A New Framework for Bayesian Function Registration
Yijia Ma, Wei Wu

TL;DR
This paper introduces a novel Bayesian framework for function registration that employs a linear prior on time warping, eliminating the need for nonlinear approximations and enhancing accuracy and efficiency.
Contribution
It proposes a new Bayesian approach with a linear prior on time warping, enabling effective use of various stochastic processes and avoiding linearization approximations.
Findings
Outperforms classical methods in simulation studies
Provides accurate alignment without nonlinear approximations
Demonstrates effectiveness on real dataset
Abstract
Function registration, also referred to as alignment, has been one of the fundamental problems in the field of functional data analysis.
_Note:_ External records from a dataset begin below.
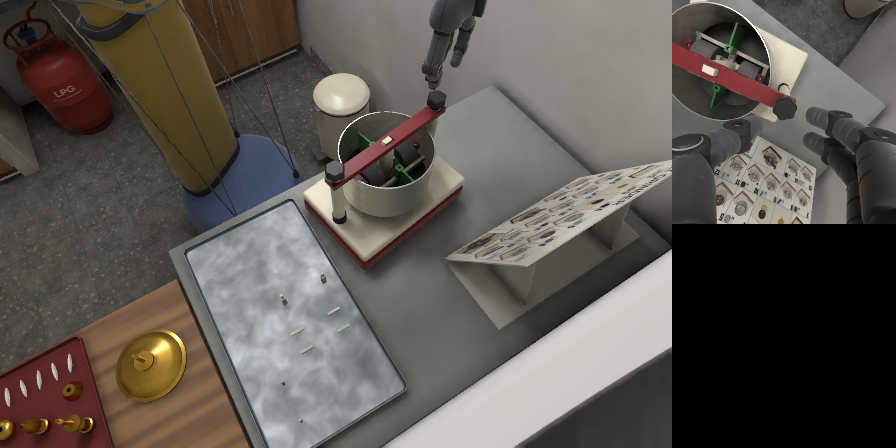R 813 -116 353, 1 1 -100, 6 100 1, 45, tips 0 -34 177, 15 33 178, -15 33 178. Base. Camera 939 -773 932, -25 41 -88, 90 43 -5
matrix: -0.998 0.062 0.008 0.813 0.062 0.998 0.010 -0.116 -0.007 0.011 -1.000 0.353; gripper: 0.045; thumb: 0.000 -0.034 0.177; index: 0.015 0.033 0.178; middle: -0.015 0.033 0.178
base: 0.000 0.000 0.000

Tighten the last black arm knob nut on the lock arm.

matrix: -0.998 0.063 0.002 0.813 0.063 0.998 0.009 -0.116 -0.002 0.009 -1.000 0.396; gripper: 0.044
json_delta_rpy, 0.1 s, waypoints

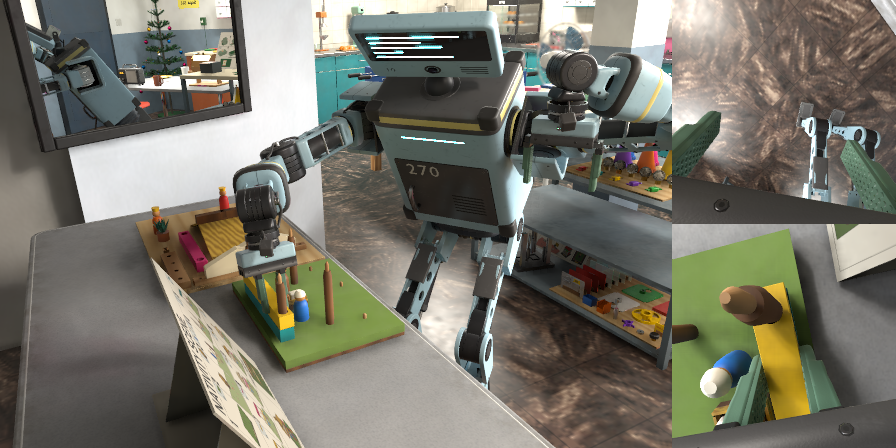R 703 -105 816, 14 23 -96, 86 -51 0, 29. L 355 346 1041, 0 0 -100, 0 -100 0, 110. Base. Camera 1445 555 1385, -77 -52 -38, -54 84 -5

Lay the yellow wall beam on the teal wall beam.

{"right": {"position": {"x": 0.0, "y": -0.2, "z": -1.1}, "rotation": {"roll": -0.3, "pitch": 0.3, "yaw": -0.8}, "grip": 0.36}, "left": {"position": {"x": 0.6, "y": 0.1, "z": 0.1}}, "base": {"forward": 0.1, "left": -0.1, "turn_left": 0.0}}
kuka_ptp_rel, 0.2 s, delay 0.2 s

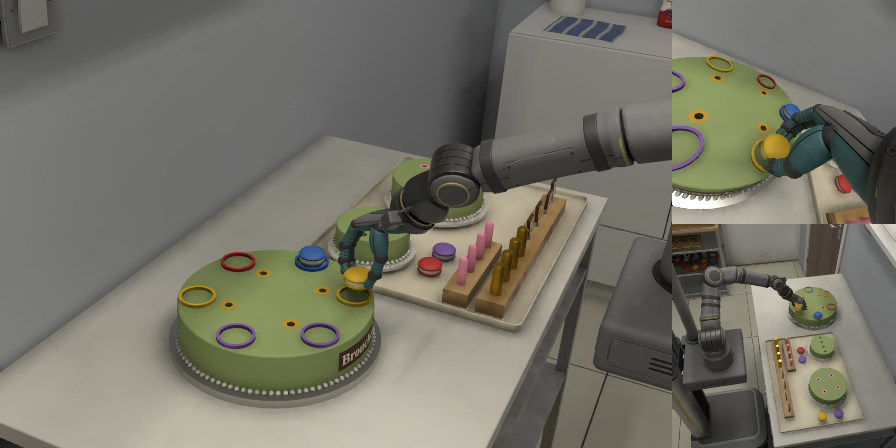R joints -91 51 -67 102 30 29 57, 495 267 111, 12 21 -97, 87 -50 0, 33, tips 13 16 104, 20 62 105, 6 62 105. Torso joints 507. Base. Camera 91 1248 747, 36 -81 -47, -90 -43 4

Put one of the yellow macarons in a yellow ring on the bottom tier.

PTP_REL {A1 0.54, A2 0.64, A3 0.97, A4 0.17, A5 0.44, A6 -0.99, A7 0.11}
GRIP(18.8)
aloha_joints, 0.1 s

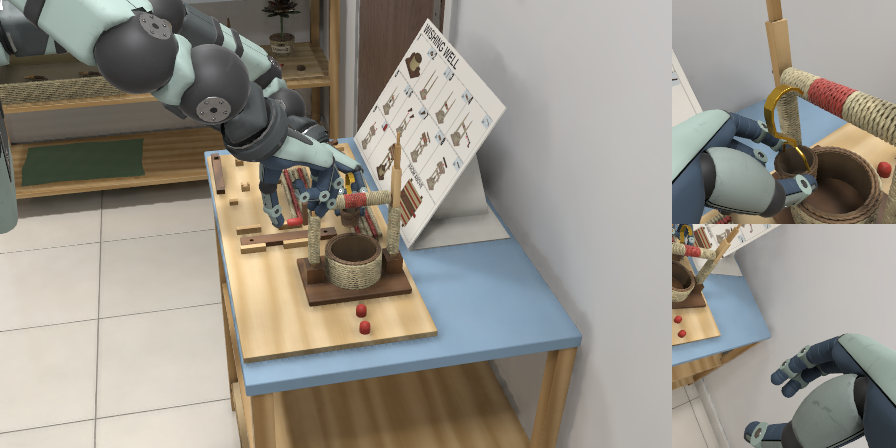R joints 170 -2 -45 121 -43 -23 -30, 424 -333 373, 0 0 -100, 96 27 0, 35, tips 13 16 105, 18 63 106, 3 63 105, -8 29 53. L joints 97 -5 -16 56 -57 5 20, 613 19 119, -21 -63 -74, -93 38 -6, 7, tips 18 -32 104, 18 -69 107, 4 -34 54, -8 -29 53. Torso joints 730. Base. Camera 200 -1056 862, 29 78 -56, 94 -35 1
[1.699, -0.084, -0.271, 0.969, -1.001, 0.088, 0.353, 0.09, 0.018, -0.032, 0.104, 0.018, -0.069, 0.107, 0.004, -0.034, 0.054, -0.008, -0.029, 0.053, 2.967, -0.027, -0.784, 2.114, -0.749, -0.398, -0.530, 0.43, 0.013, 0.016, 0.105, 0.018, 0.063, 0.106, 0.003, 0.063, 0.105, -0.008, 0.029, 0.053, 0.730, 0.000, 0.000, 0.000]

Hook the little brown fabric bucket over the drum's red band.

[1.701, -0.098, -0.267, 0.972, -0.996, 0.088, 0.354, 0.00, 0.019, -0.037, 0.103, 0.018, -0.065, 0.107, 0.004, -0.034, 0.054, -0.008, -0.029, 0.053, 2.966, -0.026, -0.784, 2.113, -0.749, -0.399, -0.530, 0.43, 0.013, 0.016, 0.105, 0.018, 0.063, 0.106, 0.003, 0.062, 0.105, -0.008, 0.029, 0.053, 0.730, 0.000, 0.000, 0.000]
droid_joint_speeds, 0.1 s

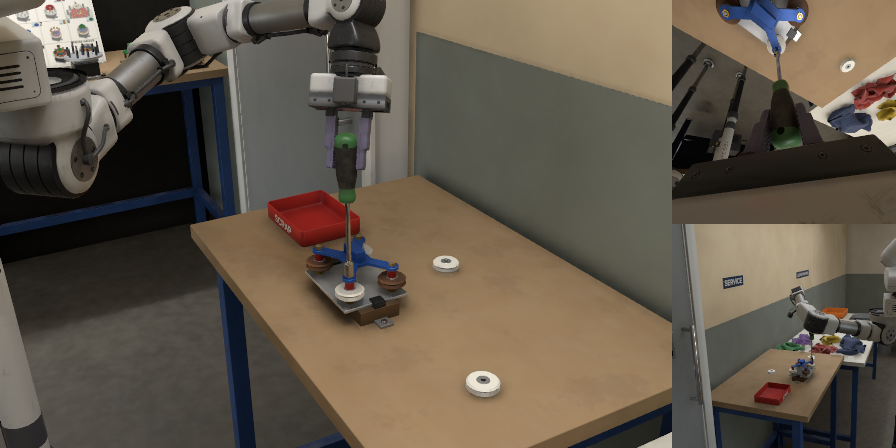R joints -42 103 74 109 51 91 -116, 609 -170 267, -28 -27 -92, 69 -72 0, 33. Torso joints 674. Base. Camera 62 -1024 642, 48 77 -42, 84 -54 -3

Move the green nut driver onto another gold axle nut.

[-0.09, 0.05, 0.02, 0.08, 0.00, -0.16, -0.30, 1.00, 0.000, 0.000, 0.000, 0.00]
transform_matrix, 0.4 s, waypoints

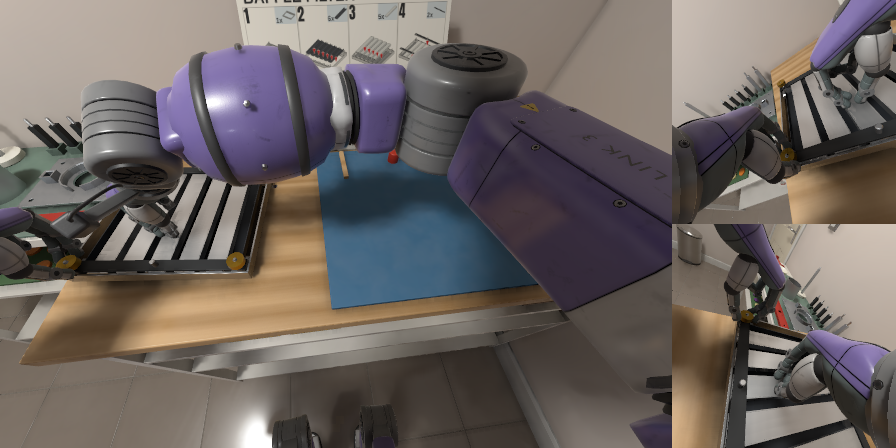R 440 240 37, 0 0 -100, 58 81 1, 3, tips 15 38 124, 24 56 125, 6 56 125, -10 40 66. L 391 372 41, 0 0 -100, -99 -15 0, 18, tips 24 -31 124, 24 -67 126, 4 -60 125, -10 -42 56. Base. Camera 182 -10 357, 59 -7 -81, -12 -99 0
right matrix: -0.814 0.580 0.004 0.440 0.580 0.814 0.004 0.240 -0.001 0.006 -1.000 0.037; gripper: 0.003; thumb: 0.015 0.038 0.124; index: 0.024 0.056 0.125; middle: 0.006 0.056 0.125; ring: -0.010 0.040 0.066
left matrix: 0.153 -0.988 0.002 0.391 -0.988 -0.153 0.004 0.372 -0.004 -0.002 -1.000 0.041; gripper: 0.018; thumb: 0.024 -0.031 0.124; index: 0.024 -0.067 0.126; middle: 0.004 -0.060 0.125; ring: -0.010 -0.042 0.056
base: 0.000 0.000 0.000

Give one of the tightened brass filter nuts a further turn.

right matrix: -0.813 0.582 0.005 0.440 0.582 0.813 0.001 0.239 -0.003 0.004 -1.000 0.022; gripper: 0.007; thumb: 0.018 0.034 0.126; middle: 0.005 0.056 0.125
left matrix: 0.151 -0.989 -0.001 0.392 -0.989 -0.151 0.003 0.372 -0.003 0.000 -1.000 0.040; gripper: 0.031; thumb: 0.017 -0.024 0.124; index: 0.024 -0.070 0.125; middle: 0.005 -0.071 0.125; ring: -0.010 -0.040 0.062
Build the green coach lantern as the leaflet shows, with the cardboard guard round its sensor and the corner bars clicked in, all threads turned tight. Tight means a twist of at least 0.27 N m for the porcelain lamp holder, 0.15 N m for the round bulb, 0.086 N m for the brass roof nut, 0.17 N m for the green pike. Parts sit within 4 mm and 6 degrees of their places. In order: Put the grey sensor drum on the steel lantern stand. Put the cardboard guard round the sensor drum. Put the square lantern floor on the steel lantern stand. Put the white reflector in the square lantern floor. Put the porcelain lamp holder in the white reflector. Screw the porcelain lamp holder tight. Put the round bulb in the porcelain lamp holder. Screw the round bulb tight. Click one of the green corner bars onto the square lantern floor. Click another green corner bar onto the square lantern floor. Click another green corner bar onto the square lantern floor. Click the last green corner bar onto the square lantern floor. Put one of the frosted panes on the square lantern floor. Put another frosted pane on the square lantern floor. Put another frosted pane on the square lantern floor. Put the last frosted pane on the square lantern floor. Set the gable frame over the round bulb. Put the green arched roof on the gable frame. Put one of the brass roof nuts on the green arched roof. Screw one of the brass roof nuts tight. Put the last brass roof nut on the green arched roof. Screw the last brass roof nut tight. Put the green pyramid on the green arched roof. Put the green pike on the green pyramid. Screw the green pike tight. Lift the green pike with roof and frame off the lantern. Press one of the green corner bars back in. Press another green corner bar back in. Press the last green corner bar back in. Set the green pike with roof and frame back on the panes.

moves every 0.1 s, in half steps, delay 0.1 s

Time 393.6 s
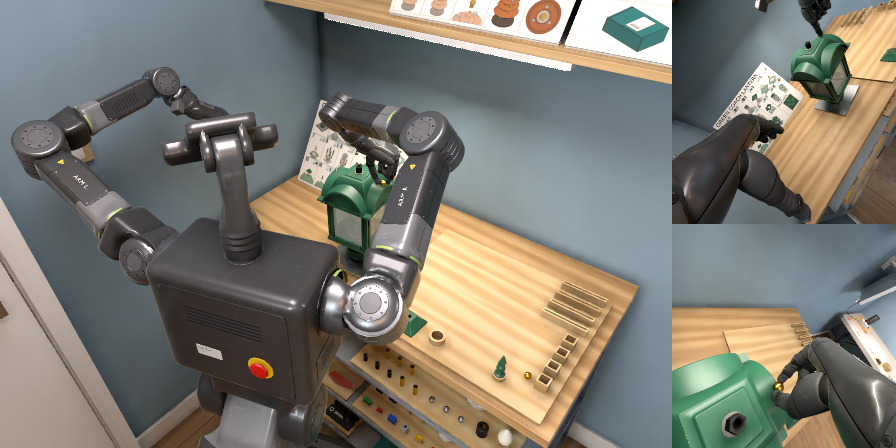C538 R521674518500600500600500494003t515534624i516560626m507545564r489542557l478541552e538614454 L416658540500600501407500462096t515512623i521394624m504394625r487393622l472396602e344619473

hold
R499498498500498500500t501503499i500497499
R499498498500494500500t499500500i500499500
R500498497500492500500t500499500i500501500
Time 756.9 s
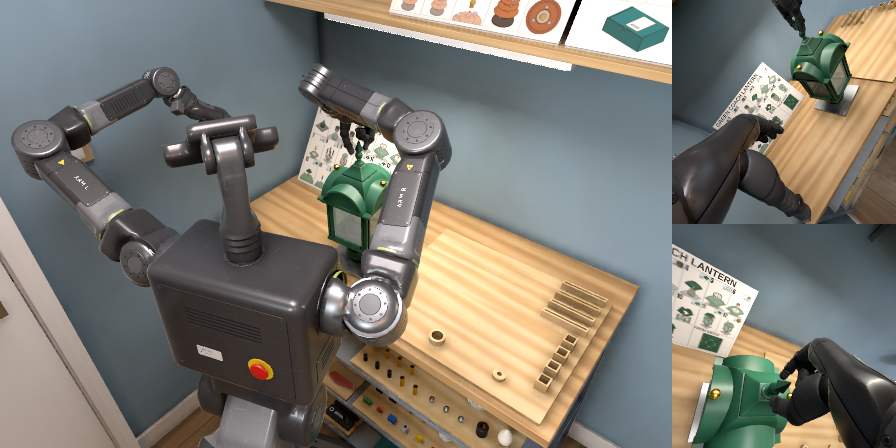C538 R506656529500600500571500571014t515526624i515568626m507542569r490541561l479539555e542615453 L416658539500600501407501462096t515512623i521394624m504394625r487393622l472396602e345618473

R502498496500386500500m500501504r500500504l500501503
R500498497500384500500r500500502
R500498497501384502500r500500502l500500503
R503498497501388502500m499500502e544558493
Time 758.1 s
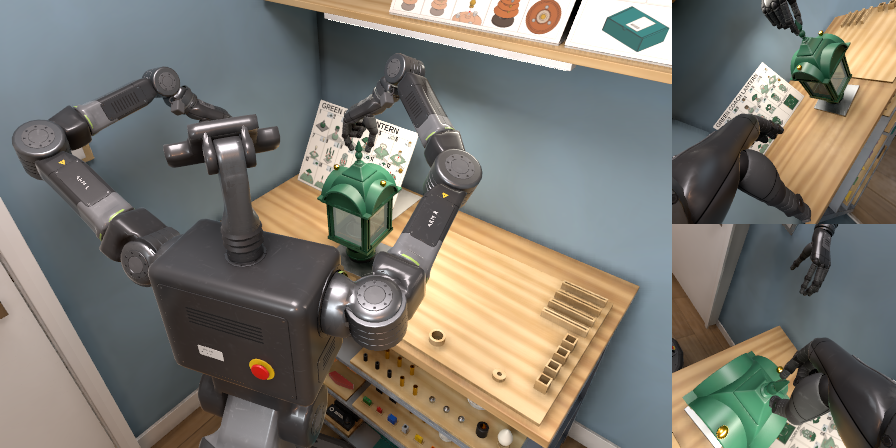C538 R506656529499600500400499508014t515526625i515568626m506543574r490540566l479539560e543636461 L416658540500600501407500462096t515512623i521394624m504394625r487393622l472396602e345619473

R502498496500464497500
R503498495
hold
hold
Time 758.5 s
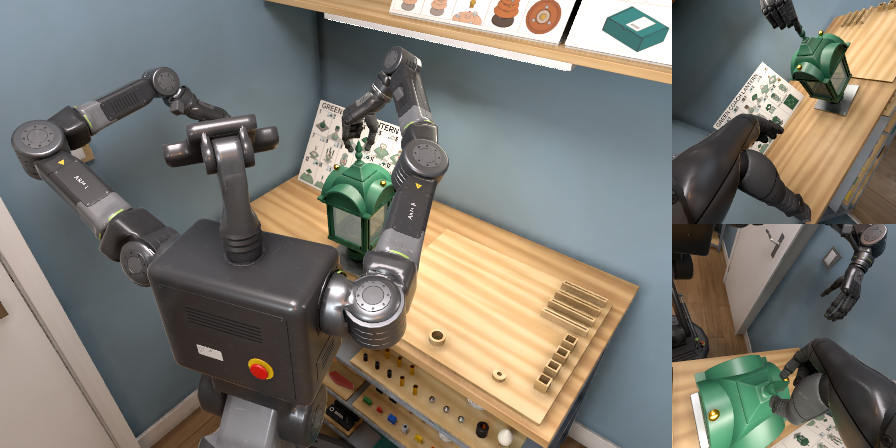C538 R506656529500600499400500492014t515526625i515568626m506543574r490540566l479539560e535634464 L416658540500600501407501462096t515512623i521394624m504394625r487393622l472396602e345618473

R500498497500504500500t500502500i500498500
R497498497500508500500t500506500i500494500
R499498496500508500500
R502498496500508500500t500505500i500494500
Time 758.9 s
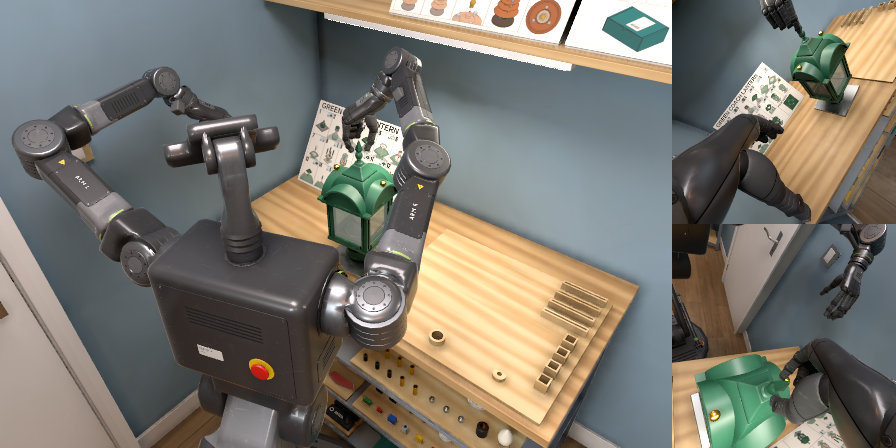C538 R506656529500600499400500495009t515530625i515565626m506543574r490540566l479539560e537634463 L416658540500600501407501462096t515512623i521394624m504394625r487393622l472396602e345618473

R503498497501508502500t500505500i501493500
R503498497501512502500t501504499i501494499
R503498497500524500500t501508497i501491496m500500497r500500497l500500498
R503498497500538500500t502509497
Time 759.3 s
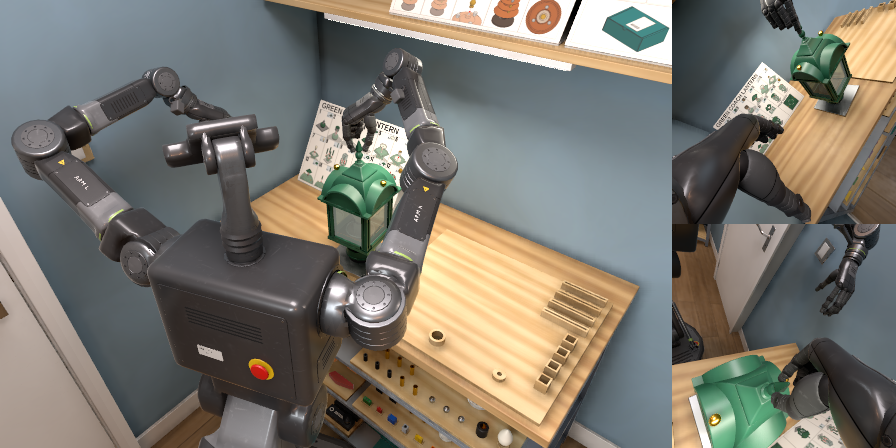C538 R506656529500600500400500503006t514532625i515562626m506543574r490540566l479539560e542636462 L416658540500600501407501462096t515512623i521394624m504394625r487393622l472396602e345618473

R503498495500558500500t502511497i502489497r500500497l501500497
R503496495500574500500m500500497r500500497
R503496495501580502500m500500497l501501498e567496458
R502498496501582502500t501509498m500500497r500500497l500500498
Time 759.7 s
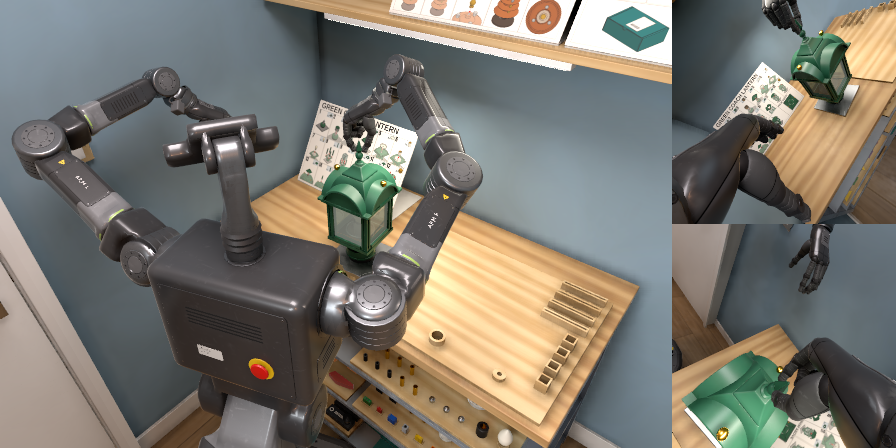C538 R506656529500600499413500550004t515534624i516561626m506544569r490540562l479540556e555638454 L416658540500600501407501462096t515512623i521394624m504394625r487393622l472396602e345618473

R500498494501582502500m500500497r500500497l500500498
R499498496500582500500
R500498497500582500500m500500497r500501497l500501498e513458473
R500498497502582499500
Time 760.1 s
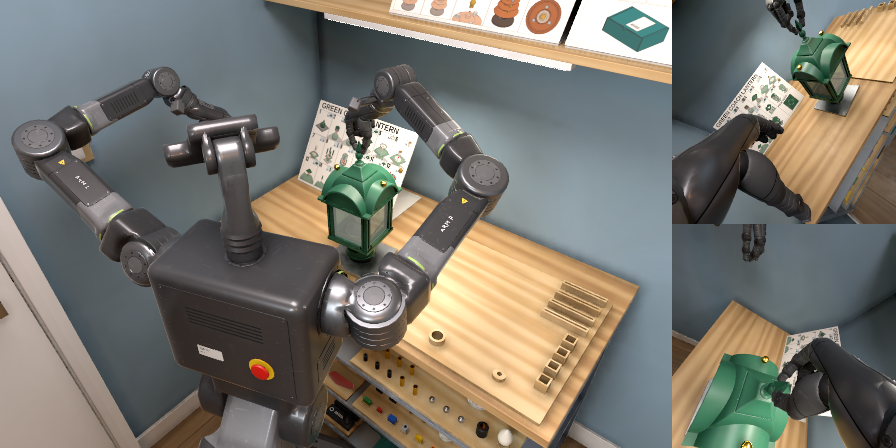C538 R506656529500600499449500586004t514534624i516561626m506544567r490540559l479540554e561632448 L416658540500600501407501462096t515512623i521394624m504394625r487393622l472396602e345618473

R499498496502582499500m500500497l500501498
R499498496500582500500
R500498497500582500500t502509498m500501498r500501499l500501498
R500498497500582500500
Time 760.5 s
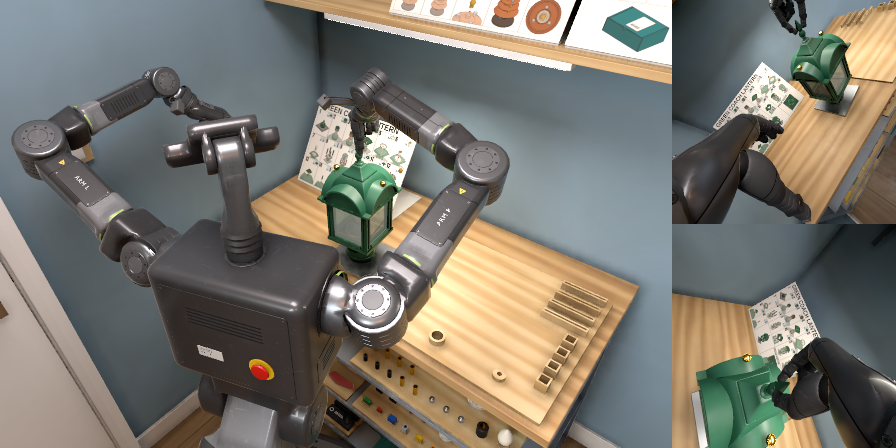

Classical registration methods such as the Fisher-Rao alignment focus on estimating optimal time warping function between functions. In recent studies, a model on time warping has attracted more attention, and it can be used as a prior term to combine with the classical method (as a likelihood term) in a Bayesian framework. The Bayesian approaches have been shown improvement over the classical methods. However, its prior model on time warping is often based a nonlinear approximation, which may introduce inaccuracy and inefficiency. To overcome these problems, we propose a new Bayesian approach by adopting a prior which provides a linear representation and various stochastic processes (Gaussian or non-Gaussian) can be effectively utilized on time…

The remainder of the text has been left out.